Dalam konteks BBM subsidi, UU Nomor 22 Tahun 2001 tentang Minyak dan Gas Bumi mengatur larangan dan ketentuan pidana terkait penyalahgunaan pengangkutan dan/atau niaga BBM yang disubsidi Pemerintah. Ketentuan tersebut menjadi salah satu dasar hukum dalam melihat dugaan penyimpangan distribusi BBM, tetapi penerapannya tetap memerlukan pembuktian terhadap unsur-unsur perbuatan berdasarkan bukti yang sah.

Ketegasan Kapolda Sumbar juga diarahkan kepada internal institusi. Dalam keterangannya sebelumnya, Irjen Pol. Djati Wibowo menegaskan, “Saya akan tindak oknum Polri yang coba-coba terlibat langsung/tidak langsung.” Sikap tersebut menegaskan bahwa apabila pemeriksaan menemukan bukti keterlibatan personel Polri, tindak lanjut harus dilakukan sesuai ketentuan hukum, disiplin maupun kode etik yang berlaku.

Di sisi lain, roda pelayanan kepolisian di Kepulauan Mentawai tetap harus berjalan. Penunjukan Plt Kapolres memastikan fungsi organisasi dan pelayanan kepada masyarakat tidak terganggu selama proses pemeriksaan berlangsung. Pada saat yang sama, proses Propam diharapkan berjalan objektif sehingga setiap keterangan dan bukti dapat diuji secara proporsional.
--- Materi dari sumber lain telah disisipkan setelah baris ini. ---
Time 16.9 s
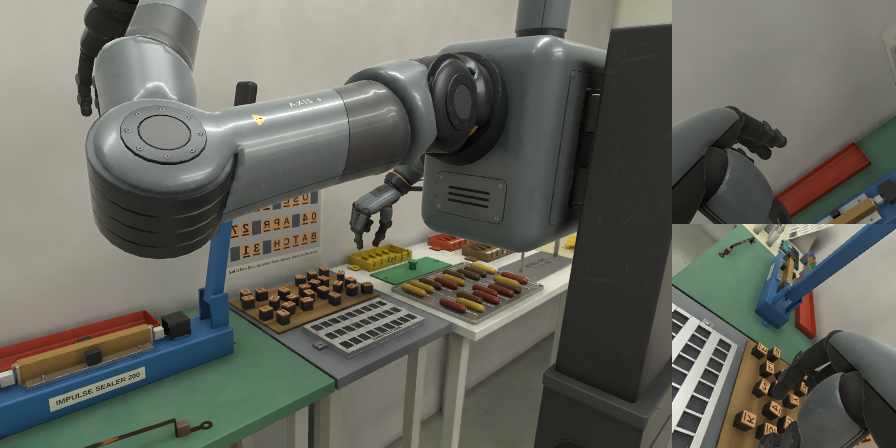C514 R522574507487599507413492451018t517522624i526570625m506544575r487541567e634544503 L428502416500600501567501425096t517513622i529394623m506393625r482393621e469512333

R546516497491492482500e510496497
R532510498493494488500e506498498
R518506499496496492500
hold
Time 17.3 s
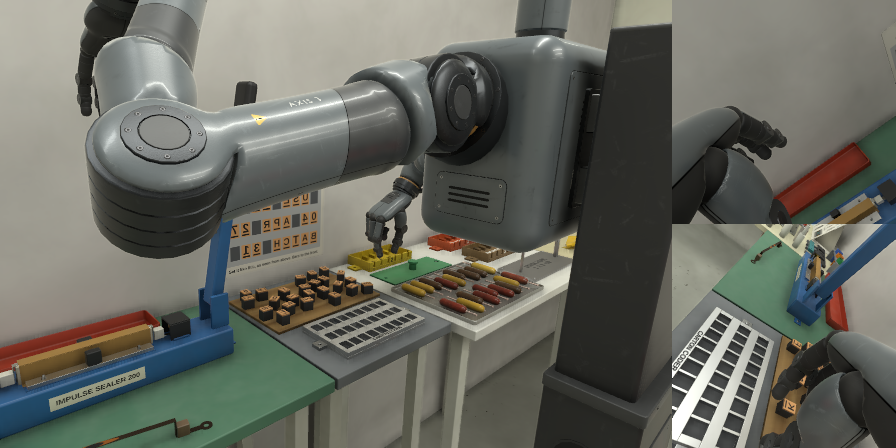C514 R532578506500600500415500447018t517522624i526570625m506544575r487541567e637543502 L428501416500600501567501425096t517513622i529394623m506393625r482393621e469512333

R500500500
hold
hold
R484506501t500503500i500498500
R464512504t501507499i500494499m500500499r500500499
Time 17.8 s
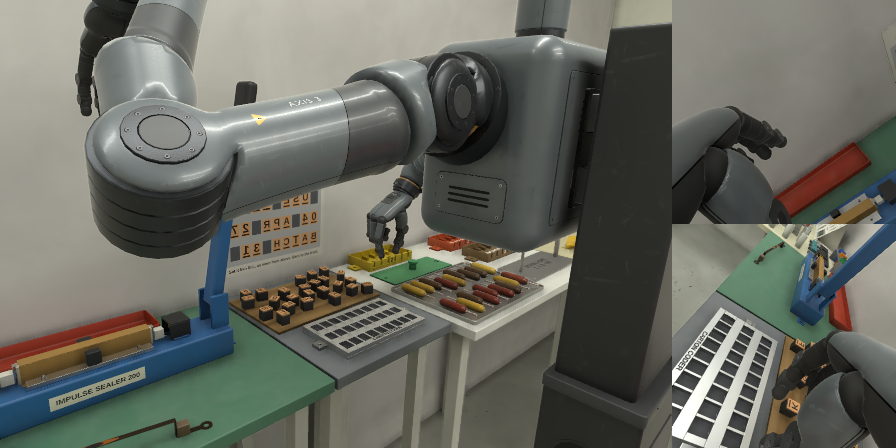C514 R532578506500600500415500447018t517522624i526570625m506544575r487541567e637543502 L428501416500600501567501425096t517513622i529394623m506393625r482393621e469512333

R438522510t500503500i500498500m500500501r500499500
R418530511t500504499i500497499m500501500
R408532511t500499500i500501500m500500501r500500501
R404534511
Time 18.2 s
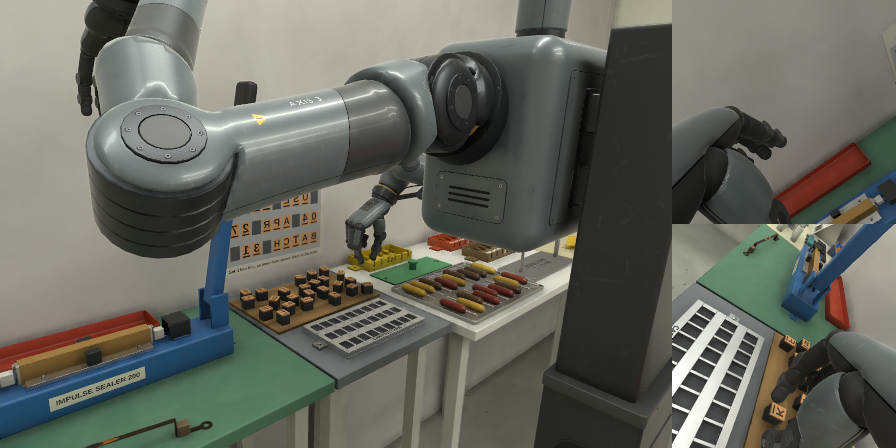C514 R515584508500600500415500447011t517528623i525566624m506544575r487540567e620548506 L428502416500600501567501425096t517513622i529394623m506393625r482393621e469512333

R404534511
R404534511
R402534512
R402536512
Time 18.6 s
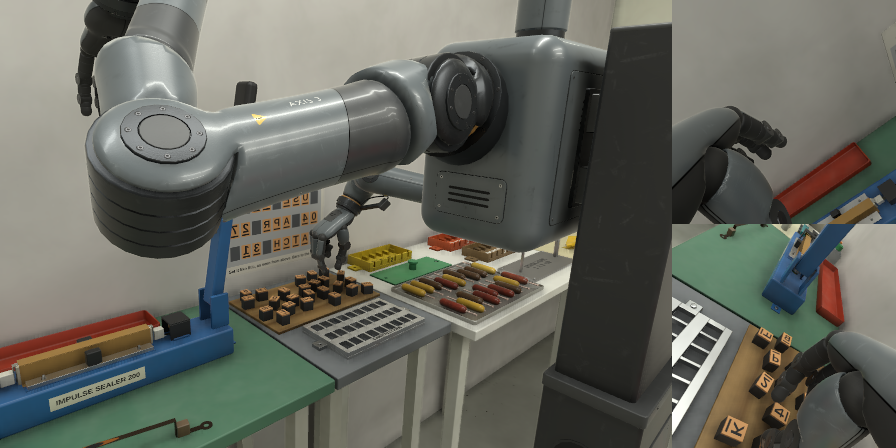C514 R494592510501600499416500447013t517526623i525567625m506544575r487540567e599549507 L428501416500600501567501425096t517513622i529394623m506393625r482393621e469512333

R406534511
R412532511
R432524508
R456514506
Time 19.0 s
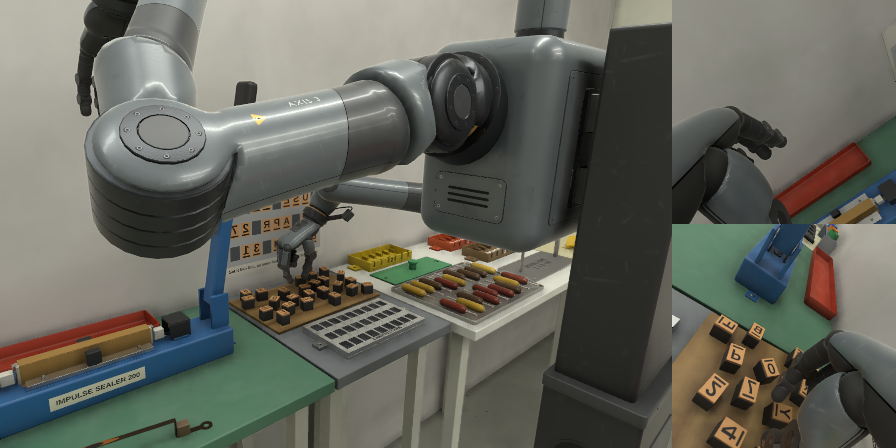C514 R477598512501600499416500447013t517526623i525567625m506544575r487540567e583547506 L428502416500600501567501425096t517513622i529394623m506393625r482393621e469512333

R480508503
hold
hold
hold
Bagi masyarakat, inti persoalannya kini berada pada hasil pemeriksaan. Pengaduan harus memperoleh tindak lanjut, saksi harus diperiksa secara profesional, dan setiap kesimpulan harus dibangun berdasarkan bukti. Prinsip tersebut penting agar penegakan disiplin dan etik di tubuh Polri tidak berhenti pada pergantian sementara jabatan, tetapi menghasilkan kejelasan mengenai substansi persoalan yang diadukan.
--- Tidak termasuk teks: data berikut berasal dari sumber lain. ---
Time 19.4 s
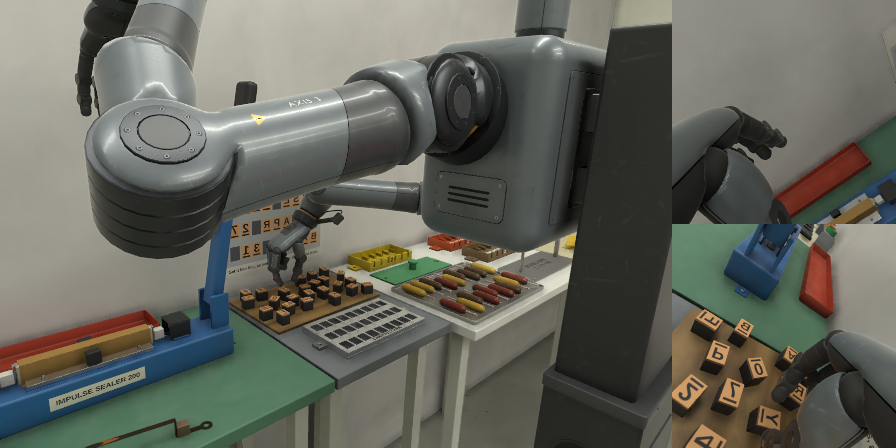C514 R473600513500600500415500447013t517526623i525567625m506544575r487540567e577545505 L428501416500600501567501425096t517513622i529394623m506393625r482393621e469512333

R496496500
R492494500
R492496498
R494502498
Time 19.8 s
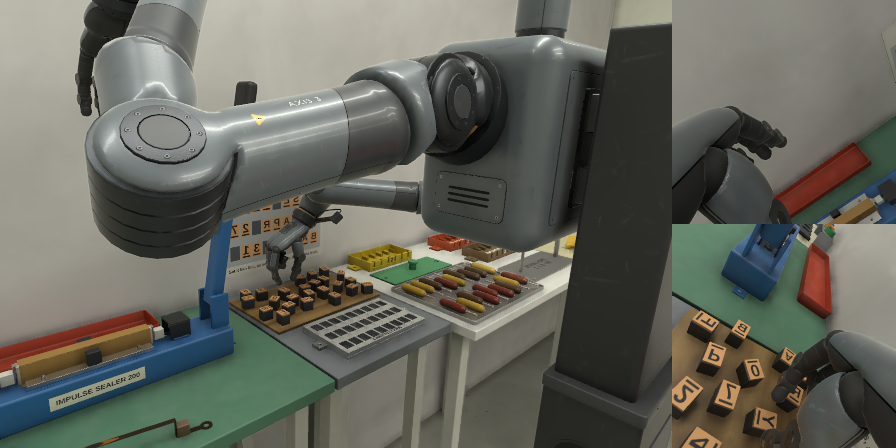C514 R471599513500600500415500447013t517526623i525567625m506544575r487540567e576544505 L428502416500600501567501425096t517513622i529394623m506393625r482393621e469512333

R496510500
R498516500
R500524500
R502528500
Berita ini menempatkan pengaduan dan pemeriksaan sebagai proses yang masih berjalan. Penunjukan Plt Kapolres Mentawai sebagaimana disampaikan Kapolda Sumbar merupakan langkah untuk memfokuskan pemeriksaan dan bukan kesimpulan bahwa pihak yang diperiksa telah terbukti melakukan pelanggaran. Setiap pihak yang disebut memiliki hak klarifikasi dan hak jawab sesuai UU No. 40 Tahun 1999 tentang Pers dan Kode Etik Jurnalistik. Polri untuk masyarakat.